I’m pretty new with Ruby and have been struggling for a while how to
make work a join between tables on a non-standard schema. I know the
proper way of doing it would be migrating the schema and using the
ActiveRecord convention but as long as I’m using this to consume
existing data for testing purposes, that’s not an option.
Tables:
AGREEMENTS
AGREEMENT_TYPES
Both tables contain a column ‘AGREEMENT_TYPE_ID’ that could be used for
the join. It is also the primary key for the ‘AGREEMENT_TYPES’ table.
This is the models definition:
class Agreement < ActiveRecord::Base
self.table_name = ‘AGREEMENTS’
self.primary_key = ‘AGREEMENT_ID’
has_one :AgreementType, :primary_key => ‘AGREEMENT_TYPE_ID’,
:foreign_key => ‘AGREEMENT_TYPE_ID’
end
class AgreementType < ActiveRecord::Base
self.table_name = ‘AGREEMENT_TYPES’
self.primary_key = ‘AGREEMENT_TYPE_ID’
belongs_to :Agreement, :primary_key => ‘AGREEMENT_TYPE_ID’,
:foreign_key => ‘AGREEMENT_TYPE_ID’
end
What I wanted to achive is to consume a field called ‘name’ from the
AGREEMENT_TYPES table. This is the instantiation:
puts Agreements.joins(:Agreement_Types).explain
EXPLAIN for: SELECT “AGREEMENTS”.* FROM “AGREEMENTS” INNER JOIN
“AGREEMENT_TYPES” ON “AGREEMENT_TYPES”.“AGREEMENT_TYPE_ID” =
“AGREEMENTS”.“AGREEMENT_ID”
Using include also seems to list only the AGREMENTS fields:
irb(main):081:0> puts @agr.name
NoMethodError: undefined method `name’ for #Array:0x1cfb258
There’s a reason to use meaningful names
In this case your variable should be @agreements (plural) because
an ActiveRecord find all returns an array, which of course has no
‘name’ method though e.g. @agreements.first.name should work.
Note that the error message is telling you exactly that
Which returned:
NoMethodError: undefined method name' for #<Agreement:0x1571ac0> from C:/tools/Ruby193/lib/ruby/gems/1.9.1/gems/activemodel-3.2.7/lib/active_model/attribute_methods.rb:407:inmethod_missing’
from
C:/tools/Ruby193/lib/ruby/gems/1.9.1/gems/activerecord-3.2.7/lib/active_record/attribute_methods.rb:149:in method_missing' from (irb):25 from C:/tools/Ruby193/bin/irb:12:in’
But if I try
@agreements.first.agreement_id U(which is a field on the Agreements
table), it works correctly.
This is probably not gonna be helpful, but… have you tried using an
ORM that isn’t inherently broken, for example Sequel? I’ve used it
once for interfacing with external database and had no problems
setting up a join across eight tables with variously named fields. I
can post bits of my code if you wish.
@Hassan I thought I should use AgreementType in the has_one clause as
this is how I’m naming the class I’m refering to. I’m a bit lost now.

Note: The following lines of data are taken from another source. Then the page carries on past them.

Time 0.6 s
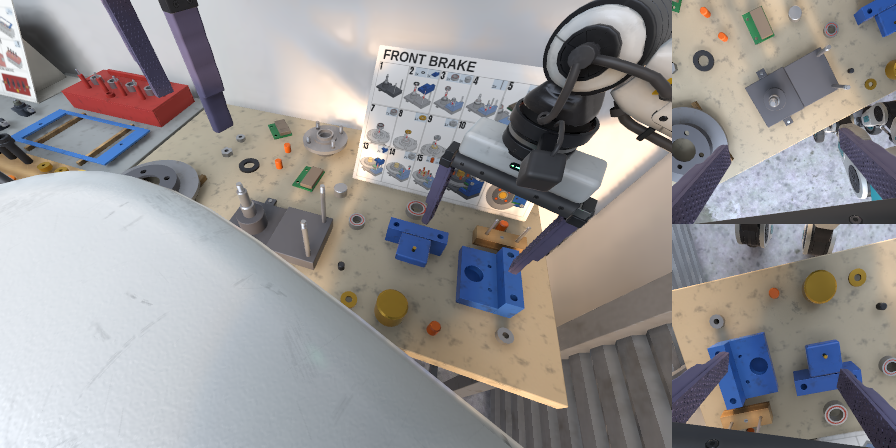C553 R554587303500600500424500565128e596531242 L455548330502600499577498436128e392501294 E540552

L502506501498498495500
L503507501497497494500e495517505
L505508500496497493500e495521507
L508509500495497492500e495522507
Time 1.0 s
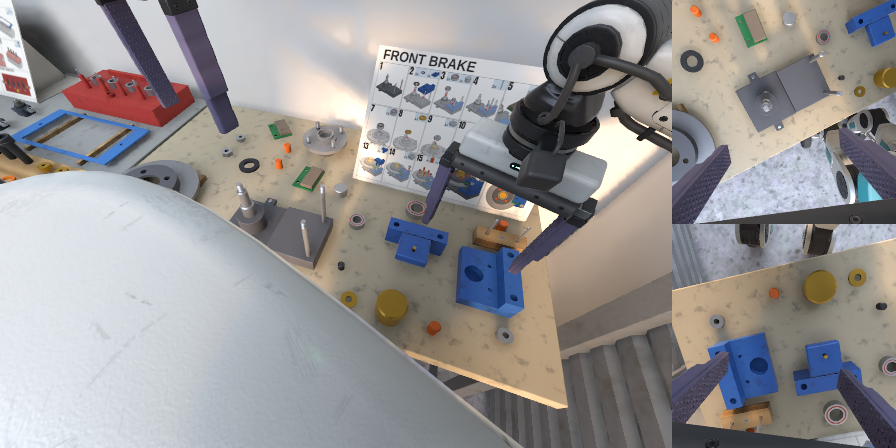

@Matma, thanks for the advice. I’m gonna give it a try a couple more
hours and if I don’t progress I will go back to Sequel, which is was I
was using before. Just wanted to take the oportunity to learn a bit
about AR, but it’s maybe worth doing so when creating a new schema.
@Hassan I thought I should use AgreementType in the has_one clause as
this is how I’m naming the class I’m refering to. I’m a bit lost now.
Please read the Rails guide for ActiveRecord relationships,specifically
the “has_one”/“belongs_to” examples. Look at which one of those is
applied to the model that includes the foreign key. And of course look
at the syntax of the entries.
AR will handle your schema fine, if you set up your models properly.